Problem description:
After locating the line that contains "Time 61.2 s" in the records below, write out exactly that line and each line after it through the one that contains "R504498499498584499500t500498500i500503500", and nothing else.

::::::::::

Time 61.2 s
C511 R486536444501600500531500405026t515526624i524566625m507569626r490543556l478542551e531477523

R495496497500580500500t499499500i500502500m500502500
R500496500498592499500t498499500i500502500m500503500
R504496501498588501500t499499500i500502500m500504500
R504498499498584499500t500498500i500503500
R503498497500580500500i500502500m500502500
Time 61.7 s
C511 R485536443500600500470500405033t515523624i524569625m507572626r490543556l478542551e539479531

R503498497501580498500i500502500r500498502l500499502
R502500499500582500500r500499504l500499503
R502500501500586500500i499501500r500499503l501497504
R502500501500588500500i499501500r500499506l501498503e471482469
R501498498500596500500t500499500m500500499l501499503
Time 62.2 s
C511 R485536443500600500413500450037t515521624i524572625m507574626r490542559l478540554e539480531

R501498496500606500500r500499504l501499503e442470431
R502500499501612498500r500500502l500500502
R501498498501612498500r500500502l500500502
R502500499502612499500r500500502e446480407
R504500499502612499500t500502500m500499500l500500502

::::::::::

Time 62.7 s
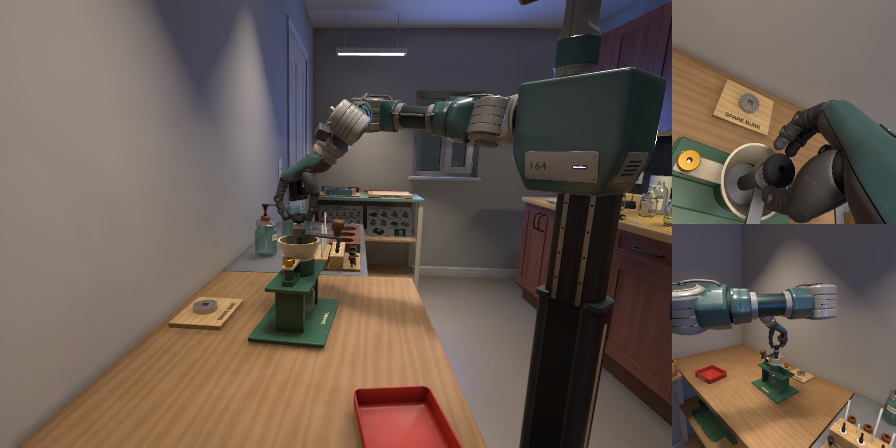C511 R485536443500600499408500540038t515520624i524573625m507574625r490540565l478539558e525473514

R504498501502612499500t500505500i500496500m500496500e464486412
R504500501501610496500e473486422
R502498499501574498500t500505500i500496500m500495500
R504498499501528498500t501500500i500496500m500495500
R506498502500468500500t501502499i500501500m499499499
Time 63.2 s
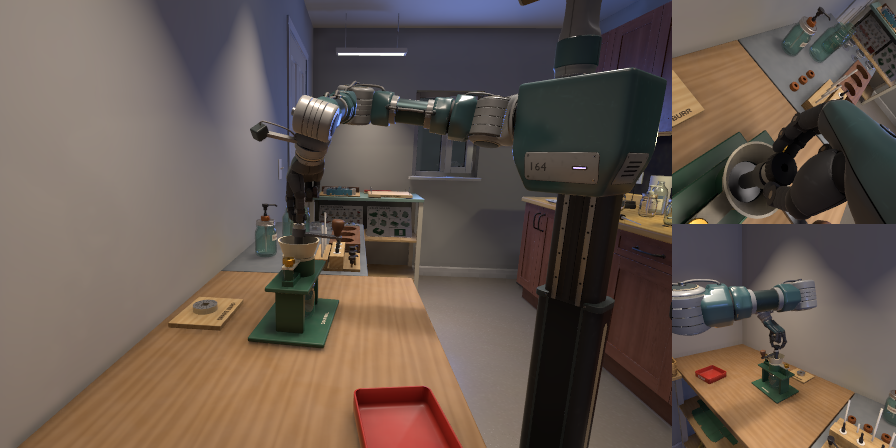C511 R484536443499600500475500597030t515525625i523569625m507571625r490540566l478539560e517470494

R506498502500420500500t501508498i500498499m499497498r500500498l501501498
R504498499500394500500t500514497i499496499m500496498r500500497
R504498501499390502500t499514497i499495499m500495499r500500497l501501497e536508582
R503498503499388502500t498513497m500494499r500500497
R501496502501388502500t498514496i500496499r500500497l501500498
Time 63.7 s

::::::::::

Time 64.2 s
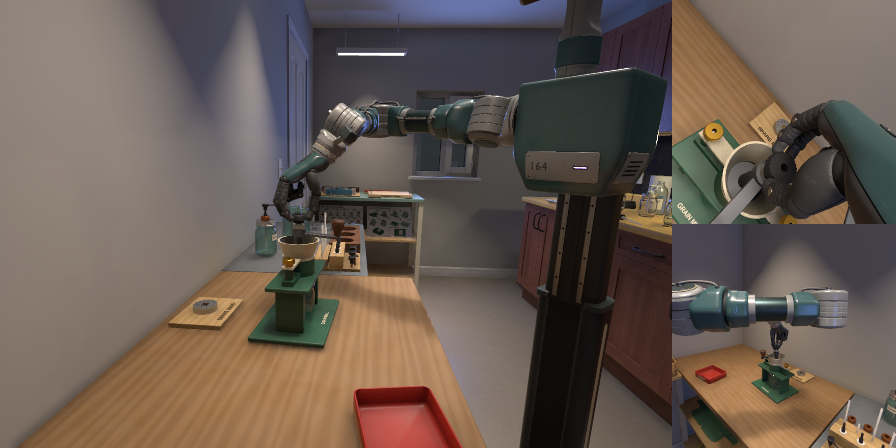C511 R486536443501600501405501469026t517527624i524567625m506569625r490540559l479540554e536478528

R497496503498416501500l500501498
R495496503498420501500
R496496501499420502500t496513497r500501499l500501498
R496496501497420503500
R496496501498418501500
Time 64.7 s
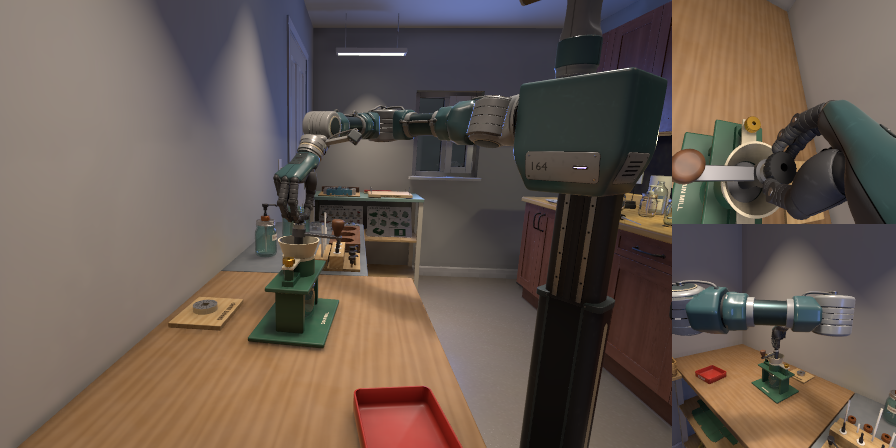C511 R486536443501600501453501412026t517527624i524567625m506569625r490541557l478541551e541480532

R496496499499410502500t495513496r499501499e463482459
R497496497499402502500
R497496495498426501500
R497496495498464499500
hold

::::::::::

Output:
Time 61.2 s
C511 R486536444501600500531500405026t515526624i524566625m507569626r490543556l478542551e531477523

R495496497500580500500t499499500i500502500m500502500
R500496500498592499500t498499500i500502500m500503500
R504496501498588501500t499499500i500502500m500504500
R504498499498584499500t500498500i500503500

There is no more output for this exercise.